Legitimate Interest Assessment (LIA) under GDPR: The Balancing Test Step by Step
Legitimate interest under Article 6(1)(f) GDPR is one of the six legal bases for processing personal data — and the one most often misused. Controllers reach for it whenever they would rather not ask for consent and see no other basis, treating it as a “default” fallback. That is a serious mistake. Relying on legitimate interest is not a declaration; it is the outcome of a documented, three-part assessment that must be carried out before processing begins.
The year 2024 put this basis in a new light. In its judgment of 4 October 2024 in case C-621/22 (KNLTB), the Court of Justice of the EU confirmed that a purely commercial interest can qualify as a legitimate interest within the meaning of Article 6(1)(f) GDPR. Four days later, the European Data Protection Board (EDPB) adopted its long-awaited Guidelines 1/2024 on processing based on this provision. Both documents point to the same conclusion: legitimate interest is a flexible basis, but a demanding one — and it can never be a “basis of last resort”.
This article explains what legitimate interest is, walks through the three cumulative conditions (the purpose test, the necessity test and the balancing test), and shows how to document a Legitimate Interest Assessment (LIA). At the end you will find a ready-to-use LIA template you can copy and apply in your own organisation.
What Legitimate Interest Means under the GDPR
Under Article 6(1)(f) GDPR, processing is lawful where it is necessary for the purposes of the legitimate interests pursued by the controller or by a third party — except where such interests are overridden by the interests or fundamental rights and freedoms of the data subject, in particular where the data subject is a child.
The GDPR does not define “legitimate interest” itself. Guidance comes instead from Recital 47, which lists example situations: processing necessary to prevent fraud, direct marketing, and the “reasonable expectations” of data subjects arising from their relationship with the controller. Recital 48 addresses transmission of data within a group of undertakings for internal administrative purposes, and Recital 49 covers network and information security.
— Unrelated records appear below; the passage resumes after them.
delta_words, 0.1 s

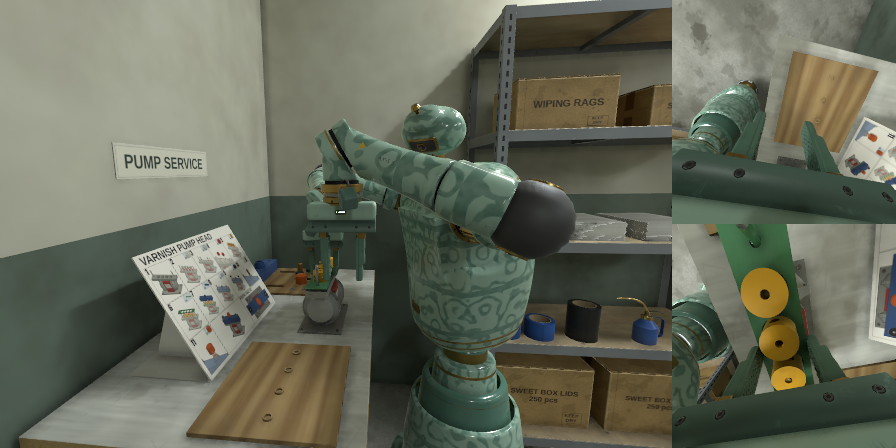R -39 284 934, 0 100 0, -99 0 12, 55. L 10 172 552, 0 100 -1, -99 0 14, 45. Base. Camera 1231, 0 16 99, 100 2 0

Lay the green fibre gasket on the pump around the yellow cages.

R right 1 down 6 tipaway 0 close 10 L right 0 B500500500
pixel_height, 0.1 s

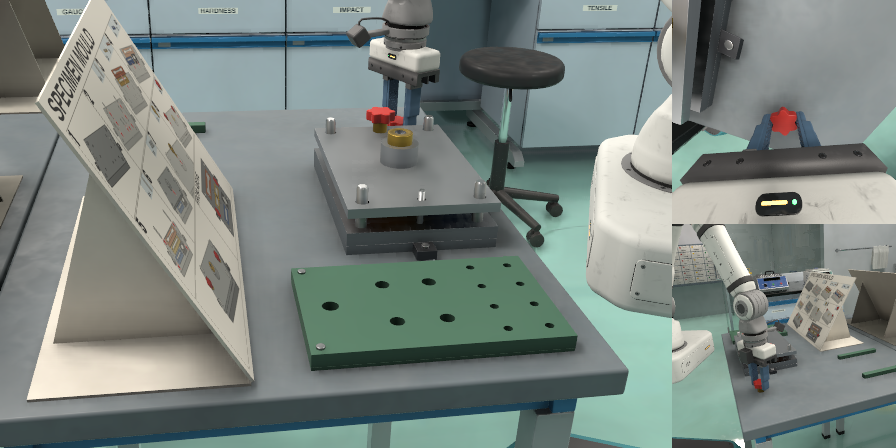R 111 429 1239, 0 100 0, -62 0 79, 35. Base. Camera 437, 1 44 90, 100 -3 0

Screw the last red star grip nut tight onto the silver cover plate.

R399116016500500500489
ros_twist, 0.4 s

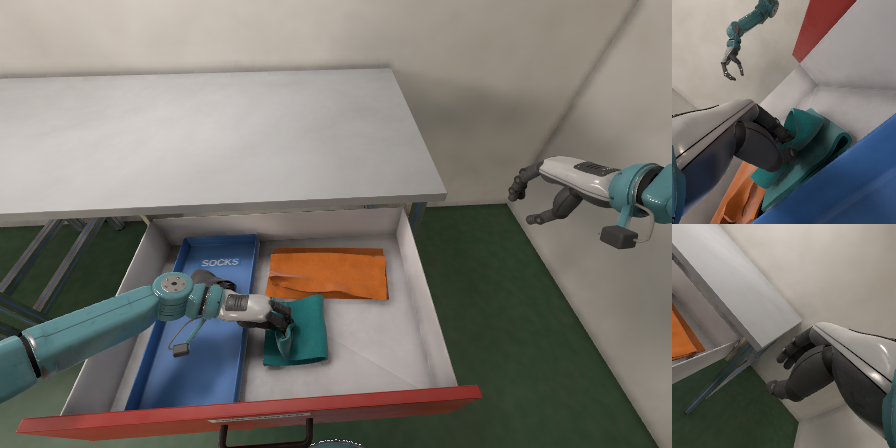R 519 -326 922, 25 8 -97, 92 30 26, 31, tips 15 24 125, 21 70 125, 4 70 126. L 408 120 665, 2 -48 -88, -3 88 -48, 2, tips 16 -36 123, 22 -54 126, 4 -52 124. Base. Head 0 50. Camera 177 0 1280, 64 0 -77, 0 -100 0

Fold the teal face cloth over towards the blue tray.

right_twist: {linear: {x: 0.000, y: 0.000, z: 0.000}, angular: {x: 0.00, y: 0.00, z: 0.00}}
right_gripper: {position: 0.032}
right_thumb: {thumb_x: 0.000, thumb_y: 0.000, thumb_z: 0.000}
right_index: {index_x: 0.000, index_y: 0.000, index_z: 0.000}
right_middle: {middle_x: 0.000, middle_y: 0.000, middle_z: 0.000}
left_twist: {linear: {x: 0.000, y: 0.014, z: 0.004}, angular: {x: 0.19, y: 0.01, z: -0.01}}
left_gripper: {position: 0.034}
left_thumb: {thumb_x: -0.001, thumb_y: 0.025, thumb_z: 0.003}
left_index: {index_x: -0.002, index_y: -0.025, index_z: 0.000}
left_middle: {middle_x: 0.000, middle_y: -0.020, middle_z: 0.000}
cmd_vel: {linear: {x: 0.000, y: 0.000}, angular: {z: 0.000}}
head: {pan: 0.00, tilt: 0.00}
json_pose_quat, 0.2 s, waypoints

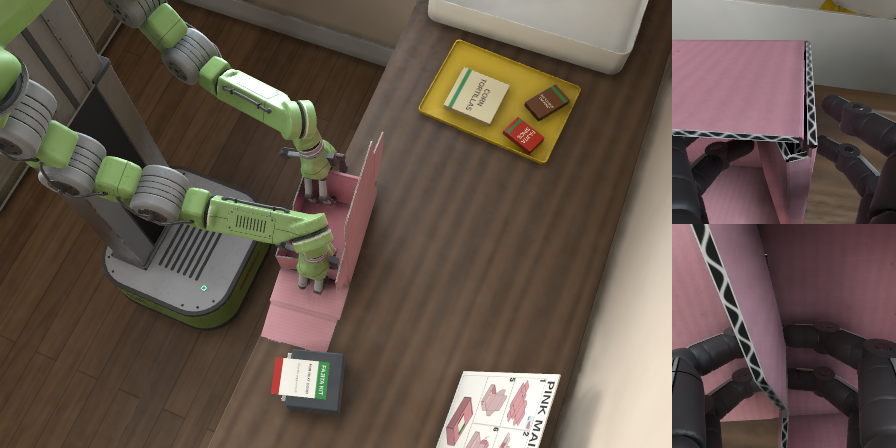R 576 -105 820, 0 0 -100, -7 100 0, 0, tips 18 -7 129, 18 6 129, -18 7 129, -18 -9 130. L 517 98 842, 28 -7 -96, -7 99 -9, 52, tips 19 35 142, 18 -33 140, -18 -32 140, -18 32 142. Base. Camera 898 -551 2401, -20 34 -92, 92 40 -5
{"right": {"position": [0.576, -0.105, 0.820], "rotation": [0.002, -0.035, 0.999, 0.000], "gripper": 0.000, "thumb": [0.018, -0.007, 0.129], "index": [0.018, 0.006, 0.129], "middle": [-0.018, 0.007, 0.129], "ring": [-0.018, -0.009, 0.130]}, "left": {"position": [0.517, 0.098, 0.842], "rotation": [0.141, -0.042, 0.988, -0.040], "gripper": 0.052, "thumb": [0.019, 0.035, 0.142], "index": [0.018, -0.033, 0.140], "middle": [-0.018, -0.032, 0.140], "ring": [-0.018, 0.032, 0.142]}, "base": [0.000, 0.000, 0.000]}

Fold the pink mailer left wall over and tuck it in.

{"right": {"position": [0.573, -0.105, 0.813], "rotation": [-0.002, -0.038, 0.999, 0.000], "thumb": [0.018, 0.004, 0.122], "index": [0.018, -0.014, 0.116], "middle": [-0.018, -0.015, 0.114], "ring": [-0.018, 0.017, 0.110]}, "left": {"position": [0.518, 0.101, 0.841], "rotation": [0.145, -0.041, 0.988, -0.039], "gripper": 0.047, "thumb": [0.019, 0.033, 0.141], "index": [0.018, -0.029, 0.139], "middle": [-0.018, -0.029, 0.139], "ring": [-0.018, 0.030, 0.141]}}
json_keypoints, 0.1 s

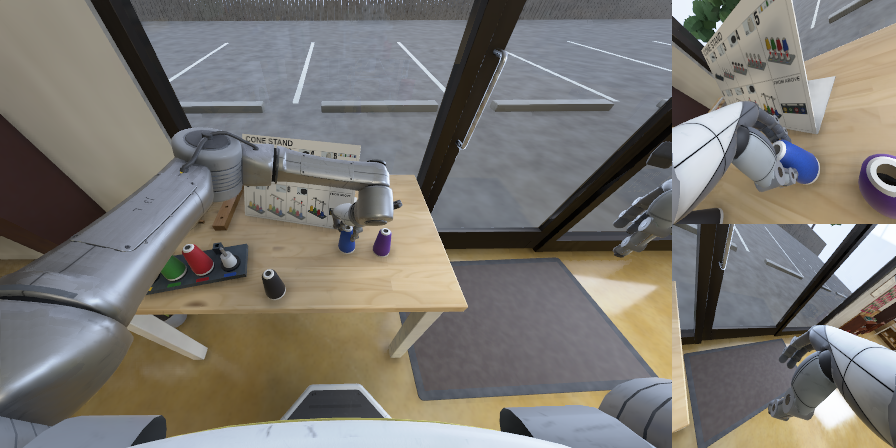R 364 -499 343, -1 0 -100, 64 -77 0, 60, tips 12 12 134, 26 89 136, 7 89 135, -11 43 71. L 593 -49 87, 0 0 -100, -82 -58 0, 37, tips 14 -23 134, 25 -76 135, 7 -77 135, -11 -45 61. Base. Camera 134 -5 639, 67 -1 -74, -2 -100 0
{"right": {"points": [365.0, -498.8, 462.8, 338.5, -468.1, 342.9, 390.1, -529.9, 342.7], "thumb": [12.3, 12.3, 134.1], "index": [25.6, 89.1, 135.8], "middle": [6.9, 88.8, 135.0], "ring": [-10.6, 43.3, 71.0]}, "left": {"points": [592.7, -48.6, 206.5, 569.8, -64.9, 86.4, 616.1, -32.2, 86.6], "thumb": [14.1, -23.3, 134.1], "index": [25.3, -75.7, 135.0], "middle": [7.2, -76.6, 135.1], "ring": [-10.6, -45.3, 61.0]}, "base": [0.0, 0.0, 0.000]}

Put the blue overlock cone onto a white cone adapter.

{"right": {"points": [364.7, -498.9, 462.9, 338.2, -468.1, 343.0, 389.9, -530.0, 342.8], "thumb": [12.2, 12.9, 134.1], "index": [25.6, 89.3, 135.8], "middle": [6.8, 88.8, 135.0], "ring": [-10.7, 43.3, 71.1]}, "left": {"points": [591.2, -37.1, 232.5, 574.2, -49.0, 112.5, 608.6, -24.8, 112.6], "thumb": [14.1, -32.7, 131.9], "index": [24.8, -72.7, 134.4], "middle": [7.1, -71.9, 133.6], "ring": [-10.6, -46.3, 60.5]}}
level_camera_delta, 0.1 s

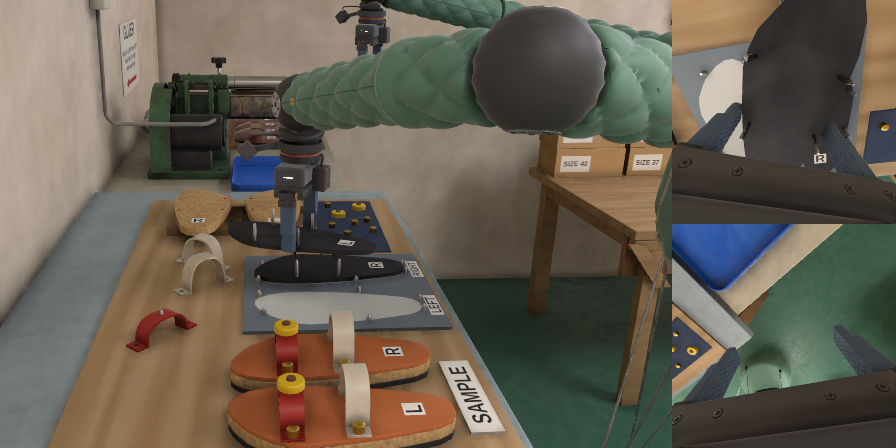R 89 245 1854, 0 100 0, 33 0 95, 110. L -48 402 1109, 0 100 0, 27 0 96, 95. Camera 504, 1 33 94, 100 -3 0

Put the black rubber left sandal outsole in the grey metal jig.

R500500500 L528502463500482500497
Two features set this basis apart from the others. First, it is the most “discretionary”: it is the controller, not the legislator, who weighs the arguments for and against. Second, it carries a built-in safeguard — the right to object under Article 21 GDPR. For these reasons, legitimate interest demands more diligence than, say, consent or contract performance, where the basis is easier to evidence. Legitimate interest is just one of the six bases for processing under Article 6 GDPR — it is worth knowing the full catalogue in order to choose the right basis deliberately.
Who cannot rely on legitimate interest. The second sentence of Article 6(1) GDPR expressly excludes public authorities from relying on this basis in the performance of their tasks. Public administration should ground its processing in a legal obligation (point (c)) or a task carried out in the public interest (point (e)). Legitimate interest remains available to private entities, and to public authorities in areas that fall outside the exercise of their official duties.
Three Cumulative Conditions: The Purpose, Necessity and Balancing Tests
The Court of Justice of the EU has consistently held that reliance on Article 6(1)(f) requires three cumulative conditions to be met. This three-part test was confirmed in, among others, Meta Platforms (C-252/21, judgment of 4 July 2023), SCHUFA Holding (joined cases C-26/22 and C-64/22, judgment of 7 December 2023), and again in 2024 in KNLTB (C-621/22).
The purpose test — the existence of a legitimate interest pursued by the controller or a third party.
The necessity test — the processing must be necessary to achieve that interest.
The balancing test — the interests or fundamental rights and freedoms of the data subject must not override the controller’s interest.
“Cumulative” means that failing any one condition rules out reliance on this basis. It is not enough to “have an interest” — you must show that processing is necessary for it and that it passes the balancing exercise. The combined evaluation of these three steps, written down and dated, is precisely what a Legitimate Interest Assessment (LIA) is.
Step 1. The Purpose Test — Is the Interest Legitimate
The first step is to name precisely the interest that is meant to justify the processing. The EDPB indicates that the interest must be lawful, real and present (not hypothetical or speculative) and sufficiently specific. A vague phrase such as “running a business” will not do — the interest must be described in enough detail to be weighed against the data subject’s rights.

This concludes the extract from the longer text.